La lecture de Nicole.S: "Une si longue lettre" de Mariama Bà ,œuvre emblématique du féminisme au Sénégal.


Cycle littérature africaine
Le Sénégal
Confinée pendant la traditionnelle quarantaine imposée par son veuvage, Ramatoulaye adresse une longue lettre à son amie Aïssatou qui vit à l'étranger.
Elle y fait le bilan de son existence, se remémorant les rêves de sa jeunesse, le bonheur de ses années conjugales, puis la douleur de la solitude quand son mari la délaissa pour prendre une seconde épouse.

Même si certaines femmes se sentent assez fortes et libres pour ne pas rester dans leur foyer lorsque cette situation se présente, le poids des coutumes et celui de la religion très présent au Sénégal pèsent dans cette lourde décision.

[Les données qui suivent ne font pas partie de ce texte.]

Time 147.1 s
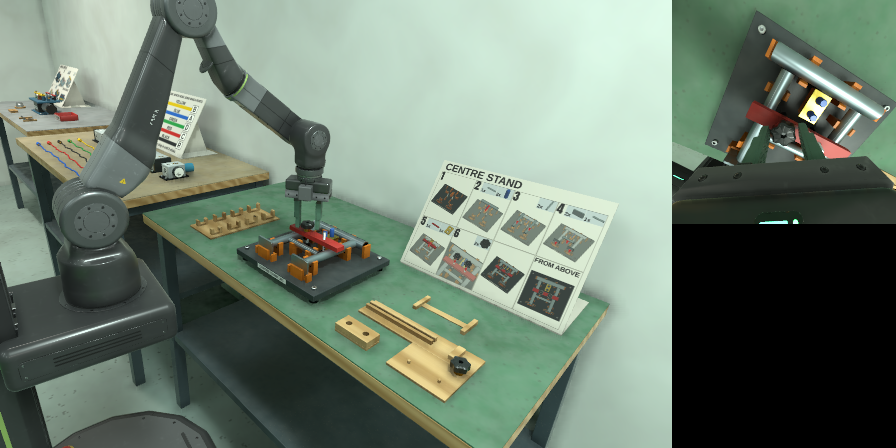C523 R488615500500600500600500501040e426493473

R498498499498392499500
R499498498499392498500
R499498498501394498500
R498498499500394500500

En s’employant à pointer du doigt toutes les failles d’une société patriarcale à l’image de la société sénégalaise, Mariama Bâ interpelle le lecteur par le biais de Ramatoulaye, le personnage principal de ce roman. Nous sommes plongés dans l’intimité de cette femme dont l’histoire fait naître des débats sur le sujet de la polygamie, de l’amour et de l’amitié.

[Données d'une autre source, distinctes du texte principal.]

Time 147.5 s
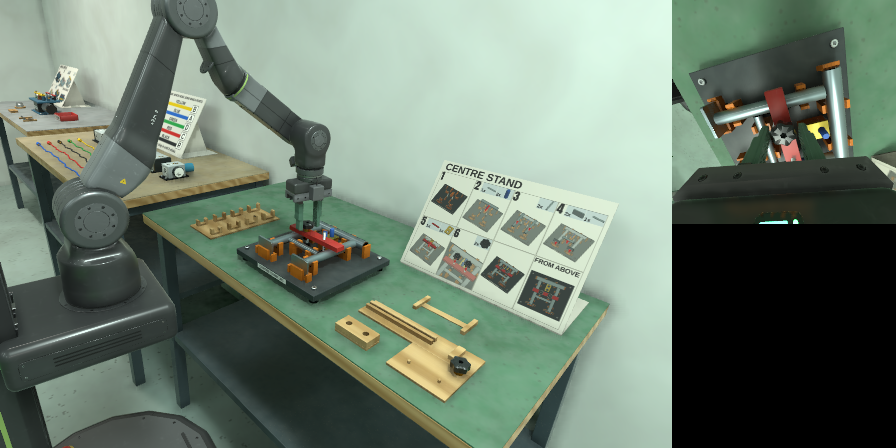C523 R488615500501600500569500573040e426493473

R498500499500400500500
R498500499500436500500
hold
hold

Comme son amie avant elle, Ramatoulaye découvre après tout le monde les tortueuses intrigues familiales et le remariage de son mari au bout de vingt-cinq ans de vie commune. Contrairement à Aïssatou qui opte pour le divorce et s’exile, elle prend le parti de plier devant le fait accompli, mais en s’effaçant dans une solitude consacrée à son métier d’enseignante et à ses douze enfants : un choix qui, au-delà d’être humiliant, l'isole péniblement. Comble de ce qui n’est pourtant pas de l’ironie, au décès du mari, des années plus tard, il faudra encore que Ramatoulaye bouscule les traditions pour envisager de recouvrer un droit sur sa propre vie. Car, une fois passé l’obligatoire confinement du veuvage, c’est son beau-frère qui est désormais en droit d’en faire une seconde épouse.

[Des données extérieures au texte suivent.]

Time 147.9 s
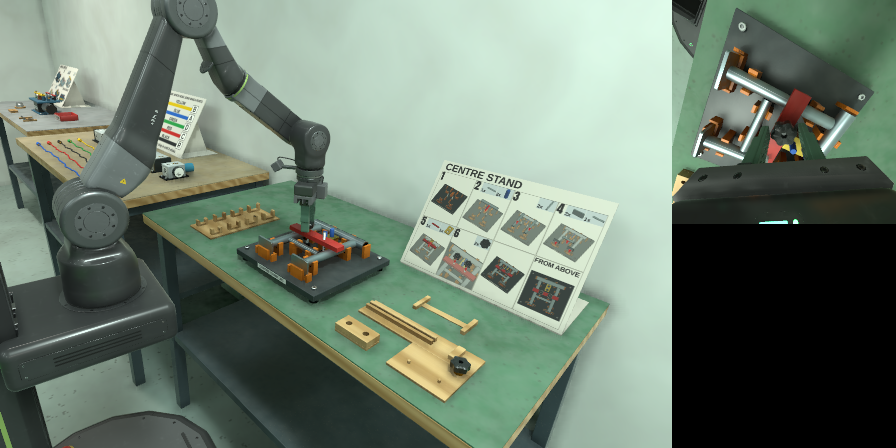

Une leçon de vie où se mêlent joies et drames mais où il est surtout question de rendre un hommage à la liberté de la femme, et à sa volonté de s’affirmer et de montrer au monde qu'elle est seule maîtresse de son destin. Un combat qui est d’ailleurs toujours d’actualité au Sénégal et dans le monde.

Un roman culte et poignant du patrimoine littéraire africain traitant avec justesse de la femme et du poids sociétal des traditions qui l’encerclent dans un monde censé la protéger mais qui laisse perplexe.

« Je t’avertis déjà, je ne renonce pas à faire ma vie. Malgré tout – déceptions et humiliations – l’Espérance m’habite. C’est de l’humus sale et nauséabond que jaillit la plante verte, et je sens pointer en moi des bourgeons neufs ».

L'avis du délirien: ⭐⭐⭐⭐

J'ai été happée par ce court roman, qui semble tellement encore d'actualité.

A propos de l'auteure:

Mariama Bâ, née le 17 avril 1929 à Dakar, et morte dans la même ville le 17 août 1981, est une femme de lettres sénégalaise. Elle est issue d'une famille musulmane. Dans son œuvre, elle critique les inégalités entre hommes et femmes dues à la tradition africaine.

Elle obtient son diplôme de titularisation dans l'enseignement en 1947.Mère de 9 enfants, divorcée, elle a été l'épouse du député Obéye Diop.

En 1980,elle a obtenu le prix Noma avec ce premier roman. Elle est morte l'année suivante, peu avant la parution de son second ouvrage.